Sustained period of high rents creates market “churn”: Elliman

TRD New York /
Jun.June 11, 2015 08:00 AM

Rents in both Manhattan and Brooklyn continued to increase in May, with the unflagging economy and tight mortgage conditions paving the way for landlords to hike their rates, according to the new monthly rental market report from Douglas Elliman released Thursday.

The median rental price in Manhattan was $3,380, up 2.4 percent from the same period last year. In Brooklyn, the median price was $2,933, up 4.8 percent from last year. This was the 15th consecutive month of year-over-year increases in Manhattan. Brooklyn had seen decreases several months ago, but rates continued climbing higher for the second consecutive month in May.

In April, Brooklyn saw a median record high of $2,961, and the May rate was not far below this level.

“Basically, it’s high,” said Jonathan Miller, president of real estate appraisal firm Miller Samuel and the author of the report. “It’s not trending lower [in Brooklyn]. It’s just kind of hovering or skirting near record levels. It’s been doing that all year.”

In Manhattan, new rentals, including leases for new development buildings as well as older buildings, surged 85.1 percent from last year to 5,981, while in Brooklyn, new rentals were up 379.6 percent to 1,079.

Miller said that the majority of these “new rentals” are new leases in old buildings, rather than new development leases, and that the figure is largely driven by New Yorkers switching apartments in an effort to resist rent increases.

“People are seeking out more affordability by not renewing and looking elsewhere, while the new people come in and take their spots. I describe the market as having a lot of churn because people really want to be here, but are trying to find affordable options,” he said.

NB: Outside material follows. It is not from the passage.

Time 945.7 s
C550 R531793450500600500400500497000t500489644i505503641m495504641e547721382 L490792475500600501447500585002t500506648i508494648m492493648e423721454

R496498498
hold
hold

Meanwhile, landlords have little reason to try and entice prospective tenants. In Manhattan, the percentage of new rentals with concessions was down to a mere 1.5 percent from 5.7 percent last year, while in Brooklyn, only 1.1 percent of new rentals had concessions, down from 7.1 percent last year.

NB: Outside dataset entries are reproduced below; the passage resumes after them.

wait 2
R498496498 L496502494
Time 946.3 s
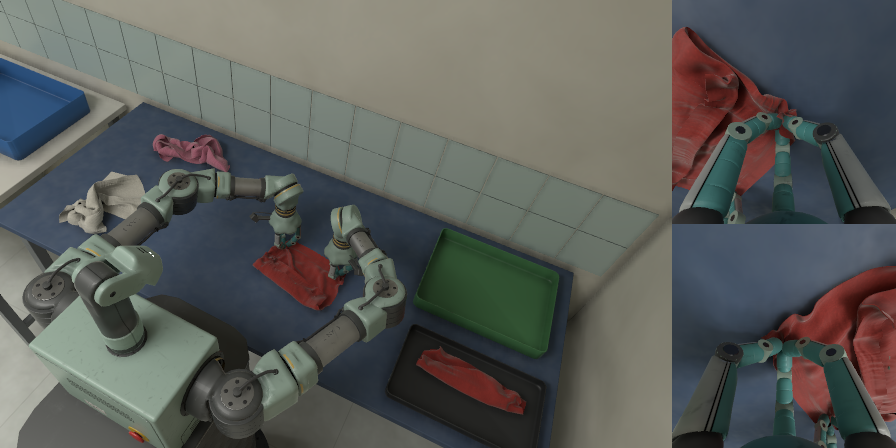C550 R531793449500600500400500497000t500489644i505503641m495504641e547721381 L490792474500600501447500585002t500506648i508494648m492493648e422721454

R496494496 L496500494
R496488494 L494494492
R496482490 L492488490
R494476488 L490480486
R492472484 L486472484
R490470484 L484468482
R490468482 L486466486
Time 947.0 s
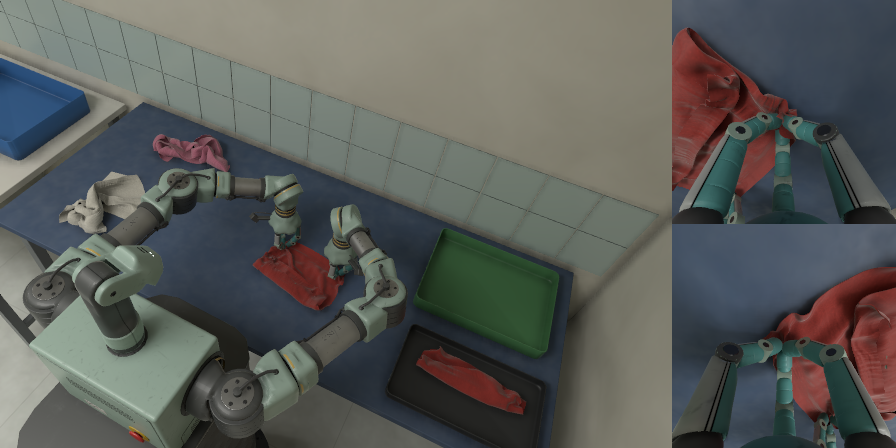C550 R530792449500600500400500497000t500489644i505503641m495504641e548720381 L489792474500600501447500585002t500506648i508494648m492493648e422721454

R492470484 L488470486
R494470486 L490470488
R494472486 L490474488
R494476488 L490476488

“We went from low to very low [on concessions],” Miller said.

The basic conditions allowing for these increases, according to Miller, are rising employment and a tight market for credit that pushes would-be homebuyers into the rental market.

“I’m not sure what changes this other than a weaker economy and a significant easing of mortgage lending standards, and neither one seem imminent,” he said.

In Queens, the median rental price was $2,597, down 12.4 percent from last year, which Miller chalked up to a random influx of one-bedroom apartments, which are popular in new-construction buildings in the borough.

A rental report by brokerage Citi Habitats, also released Thursday, showed that the most affordable Manhattan neighborhood south of 96th Street was the Upper East Side, with a median rent of $2,450 in May, while the most expensive Manhattan neighborhood was Soho/Tribeca, with a median of $4,298. The second priciest was Gramercy/Flatiron, at $3,995.